SciLake Technical components

Domain-Specific Machine Translation for SciLake

By Stefania Amodeo

In a recent webinar for SciLake partners, Sokratis Sofianopoulos and Dimitris Roussis from Athena RC presented their cutting-edge Machine Translation system, which will be integrated into the Scientific Lake Service.

The presentation emphasized the significance of gathering domain-specific parallel data to train machine translation systems. It specifically focused on the language pairs of French to English, Spanish to English, and Portuguese to English. Additionally, a demonstration of a few models created so far was showcased during the presentation.

This blog post recaps the key points from the webinar.

Jan 10, 2024

Challanges

Machine translation involves the automated process of translating text or speech from one language to another. The current state of the art utilizes deep learning approaches like sequence-to-sequence models and transformers. However, challenges arise when applying machine translation to specialized domains such as medical or scientific documents due to technical terms. The solution is to collect in-domain data and use them to fine-tune existing state-of-the-art machine translation models of the general domain for the specific language pair of interest.

Data collection

The team has focused on collecting domain-specific parallel data from the four SciLake pilot domains: Cancer Research, Energy Research, Neuroscience, and Transportation Research. Additionally, they have gathered general-purpose scientific data to ensure comprehensive coverage.
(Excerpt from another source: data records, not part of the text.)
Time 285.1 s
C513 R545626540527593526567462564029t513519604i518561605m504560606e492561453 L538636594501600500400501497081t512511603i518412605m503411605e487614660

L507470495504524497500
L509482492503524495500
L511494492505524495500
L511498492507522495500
The data collection process involved downloading approximately 9.3 million records from 62 repositories, including theses, dissertations, and various scientific documents. The team meticulously parsed and classified the records, extracting metadata such as authors' names, abstracts, and titles. The result is a vast collection of parallel and monolingual sentences in English, Spanish, French, and Portuguese.

To ensure the quality of the machine translation systems, the team created benchmark test sets for each domain. These sets consist of 1000 parallel sentences, divided into developer and test sets. Additionally, a larger test set of 3000 parallel sentences was created for the general academic domain. These test sets allow for the evaluation of the fine-tuned models.

Translation Models

To enhance the performance of the machine translation models, the team utilized a combination of in-domain data and general academic data. Since in-domain data was limited, the team incorporated as much relevant data as possible to improve the performance of the general-purpose models. For language pairs such as French to English and Spanish to English, the team employed the Big Transformers architecture, which consists of deep learning models with approximately 213 million parameters. For Portuguese to English, a Base Transformers architecture with fewer (65 millions) parameters was used.

The initial results, reported in the table below, show that current models (fine-tuned with only in-domain data as well as fine-tuned with a combination of in-domain data as well as general academic data) perform reasonably well. The evaluation scores are based on two well-established metrics used in machine translation for the past decade: the BLEU and the COMET indices, which are computed by comparing the machine-generated translations with reference translations. Notably, the French to English system reported the lowest scores, likely due to the limited amount of data available for this specific language pair.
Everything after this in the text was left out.